I know this as I come from a country that kills 200,000 unborn babies each year but thinks hunting Foxes is cruel and unusual.
Well, that and the fact that the states generally don't have the guts to actually legalize pot entirely. They wuss their way into 'medical' marijuana, which is silly tapdancing, or they decriminalize, which is like saying that you can have a couple cookies but can't buy a jarful...or that you can have 500 rounds of ammo but 1000 is just too dangerous. It sure would be nice if just one of these states would grow the cojones to stop paying hundreds of cops to enforce consensual crimes, and tax those income streams instead like they do every other one.
I also recommend her other book, "PC MD".
Right. Nobody uses Hydrocodone, Oxycontin, Valium, Codeine, pseudophedrine, or any of the prescription amphetamines or barbiturates for anything other than their "intended" uses.
I'm not suggesting that states legalize.
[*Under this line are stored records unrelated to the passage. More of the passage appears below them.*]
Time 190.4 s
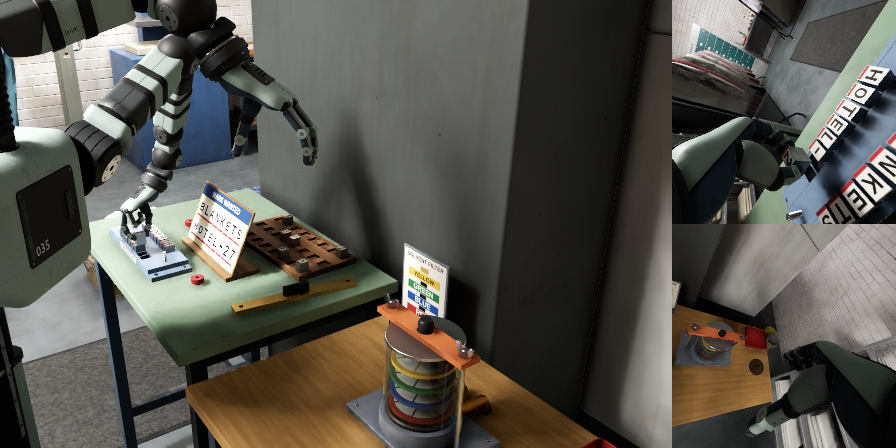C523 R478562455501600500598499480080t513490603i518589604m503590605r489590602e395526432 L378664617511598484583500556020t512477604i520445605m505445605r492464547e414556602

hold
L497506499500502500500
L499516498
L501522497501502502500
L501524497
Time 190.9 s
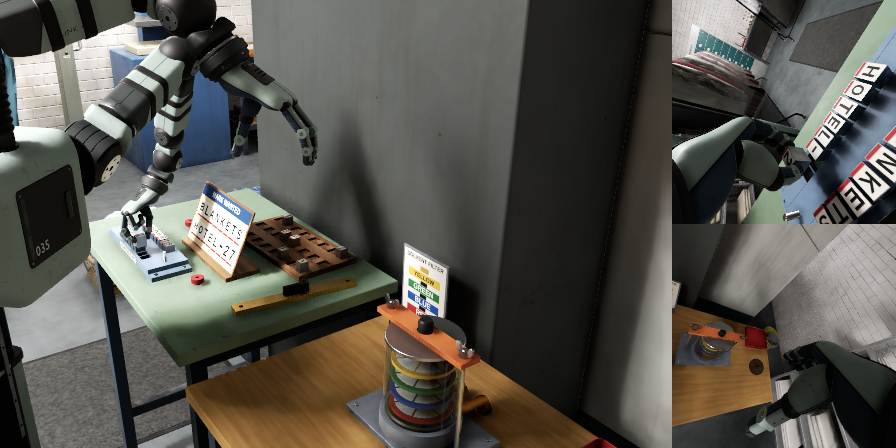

After all, this decision says they can't. I'm suggesting that states defund their own drug enforcement efforts on grounds of preemption, thereby making enforcement a huge, overpriced federal rathole. Let's see how long Republicans would put up with that.
Of course they can. The states could legalize all kinds of behavior that are illegal under Federal laws. According to this horrid decision, the Federal law would trump the state's laws, but the Feds would have to do the prosecuting as no state laws would have been broken.
If that were to happen the Fed would not enforce, they would force the state to enforce by withholding all funding for anything, then the state would refuse to pay taxes, then they secede. I don't think we're going to have a civil war over pot. Never happen. Besides the states make good money fining little pot smokers.
Nope, Roe asserts a 'generalized right of privacy' 'reasoning' on the basis of some mystical mumbo-jumbo about 'penumbrae emanating from' amendments to the Constitition.
A way back to sensible jurisprudence, if not to limitations on abortion is to start pressing manifest conflict between the reasoning in the medical marijauna case and Roe.